We are nearly 9 months into the so-called COVID-19 global pandemic.  While not without historical precedent, COVID-19 has wreaked havoc on the physical and economic health of millions both within the United States and around the world.  In Minnesota and across the country, governors and their public health departments have exercised “peacetime” emergency powers designed both to limit the spread of the virus but also to minimize its adverse impacts, both physical and financial, to the broader population.  The success of these measures has been mixed.

While much is being written and debated regarding the merits of social distancing, including masking policies, as a means of protecting public health, less is being written and debated regarding the direct economic effects of some of these policies, which in any other context, would spawn enough litigation to swamp state and federal courthouses in all 50 states.

In Minnesota, there have been few such challenges to the emergency powers exercised by Gov. Tim Walz.  These challenges have targeted public health decrees relating to social distancing, including mandatory stay-at-home and business closure orders.  The author is not aware of any such challenge finding success in a courtroom, probably due to the underlying legal authority granted to state leaders, but also the perceived public health benefit of these orders.

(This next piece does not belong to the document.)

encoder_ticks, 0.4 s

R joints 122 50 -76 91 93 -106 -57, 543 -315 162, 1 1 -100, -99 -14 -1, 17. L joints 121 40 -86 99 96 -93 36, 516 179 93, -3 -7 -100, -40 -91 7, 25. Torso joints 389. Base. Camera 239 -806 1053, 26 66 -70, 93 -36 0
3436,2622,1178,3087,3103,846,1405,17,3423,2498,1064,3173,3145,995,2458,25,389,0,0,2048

Certainly stay-at-home orders, including business closure orders, have imposed massive economic hardship, but their public health premise has thus far shielded Gov. Walz and other national leaders from successful legal challenges.  Less discussed are those policies that actually impose a government-sanctioned cost on businesses and individuals with no direct public health connection, akin to a government taking of property with no due process or compensation for the loss.

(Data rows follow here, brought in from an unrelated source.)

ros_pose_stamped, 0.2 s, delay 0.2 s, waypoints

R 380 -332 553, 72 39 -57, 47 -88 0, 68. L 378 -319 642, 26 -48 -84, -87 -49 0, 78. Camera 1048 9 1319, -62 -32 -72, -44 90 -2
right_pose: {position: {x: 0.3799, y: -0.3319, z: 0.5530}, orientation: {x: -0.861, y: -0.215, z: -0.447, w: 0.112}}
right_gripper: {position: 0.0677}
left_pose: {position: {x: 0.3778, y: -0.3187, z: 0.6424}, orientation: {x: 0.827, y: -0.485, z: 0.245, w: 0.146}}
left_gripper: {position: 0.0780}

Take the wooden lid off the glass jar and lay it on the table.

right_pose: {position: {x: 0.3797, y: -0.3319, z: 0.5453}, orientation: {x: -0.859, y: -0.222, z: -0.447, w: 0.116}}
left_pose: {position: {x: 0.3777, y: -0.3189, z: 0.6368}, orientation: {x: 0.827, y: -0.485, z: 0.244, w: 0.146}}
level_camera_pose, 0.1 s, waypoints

The clearest example is the COVID-related policy that blocks landlords from evicting or non-renewal of a lease of a residential tenant for non-payment of rent.  In Minnesota, Gov. Walz imposed a restriction on tenant evictions almost immediately, along with other prescriptive measures.  The prohibition on evictions or lease terminations is nearly universal in scope, allowing evictions or lease terminations only when there is clear evidence of criminal activity occurring in the leasehold premises that endangers the safety of others, such as threats of violence or illegal drug use.  But for this limited exception, landlords have no remedy for a tenant’s failure to pay rent, whether willful or otherwise.

The actual economic plight of the tenant, if any, is irrelevant.  What’s ironic is that thousands of tenants facing sudden unemployment have benefitted from state and federal cash grants to supplement traditional unemployment benefits.  Not only have such policies not been tied to meeting existing lease obligations, they have actually led business owners to complain that they can’t attract workers back to their jobs.

Yes, under the emergency orders the tenant has a continuing legal obligation to pay rent when due, but a tenant needs no excuse, no permission, no reason at all, to withhold payment of rent.  Meanwhile landlords, including thousands of small property owners, are forced to eat the cost of this policy, hoping to be made whole some other day, if they are not first foreclosed upon by an unforgiving lender.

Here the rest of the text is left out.